Aru Is. present, Asia-Tropical: New Guinea present, Australasia: Queensland (Queensland present), Bacan present, Halmahera present, New Britain present, Solomon Islands present
Malesia: Moluccas (Bacan, Halmahera, Aru Is.), New Guinea, New Britain, Solomon Islands, Australia (Queensland)

Ecology

Fruits taken by birds of paradise (Beehler, l.c.).

Taxonomy

This common tree, the scrub ironbark or Cairns satinwood of Australia, is closely related to Dysoxylum brevipaniculum though that is a small tree with very short inflorescences.

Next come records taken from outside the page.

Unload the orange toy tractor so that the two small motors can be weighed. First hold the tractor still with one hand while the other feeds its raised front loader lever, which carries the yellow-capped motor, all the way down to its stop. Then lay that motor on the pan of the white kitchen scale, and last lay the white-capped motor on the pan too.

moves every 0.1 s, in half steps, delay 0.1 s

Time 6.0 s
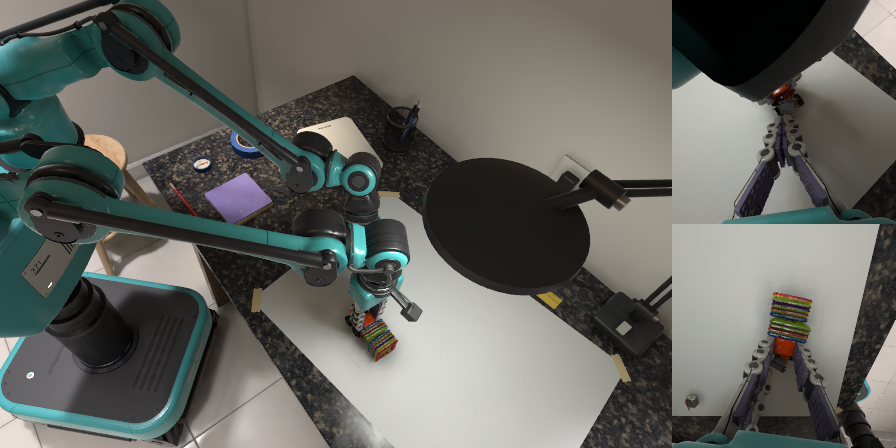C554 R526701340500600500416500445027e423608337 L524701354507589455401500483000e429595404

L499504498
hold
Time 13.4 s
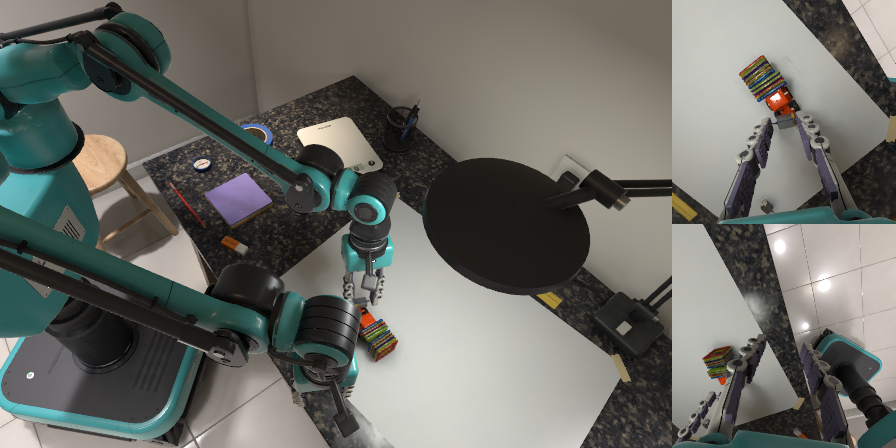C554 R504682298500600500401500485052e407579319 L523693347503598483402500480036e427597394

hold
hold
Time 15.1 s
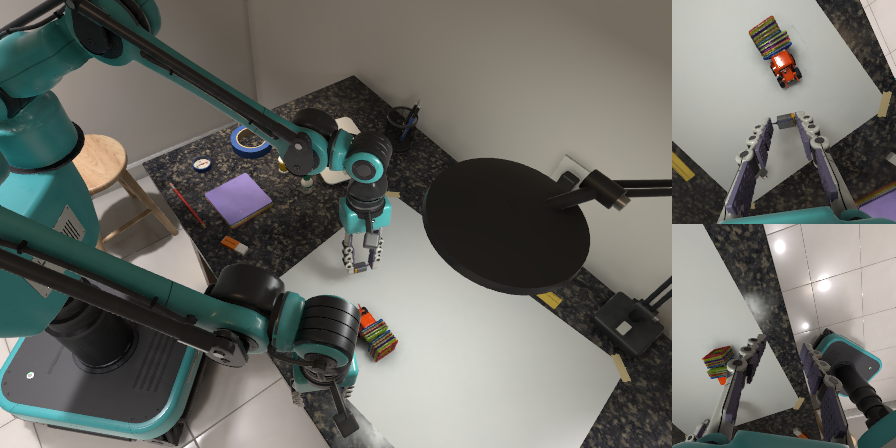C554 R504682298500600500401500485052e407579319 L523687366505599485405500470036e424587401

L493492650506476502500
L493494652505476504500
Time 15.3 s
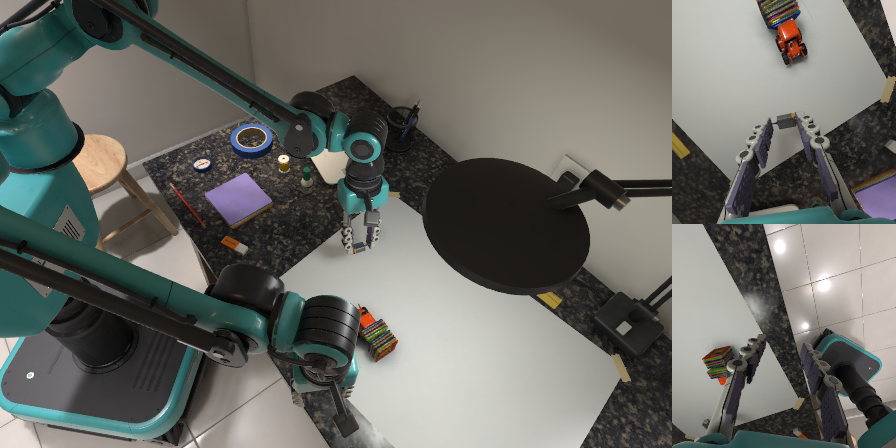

The fruit and habit serve to distinguish it from D. cumingianum, its vicariant. Very closely allied to Dysoxylum pettigrewianum or, possibly, a robust pubescent form of it are a number of gatherings from lowland New Guinea. The specimens of D. pettigmwianum with large leaflets are very similar but lack the heavy pubescence on the adaxial surface of the veins and the abaxial leaflet surfaces. However, flowers are unknown to me. The form has been collected from a number of localities in both NW and NE New Guinea.

Uses

In Australia, the wood is used in cabinet work.

Citation

F.M.Bailey 1913: Compreh. Catal. Queensl. Pl.: 88
F.M.Bailey 1899 – In: Queensl. Fl.: 280
C.T.White 1933 – In: Contr. Arnold Arbor.: 53.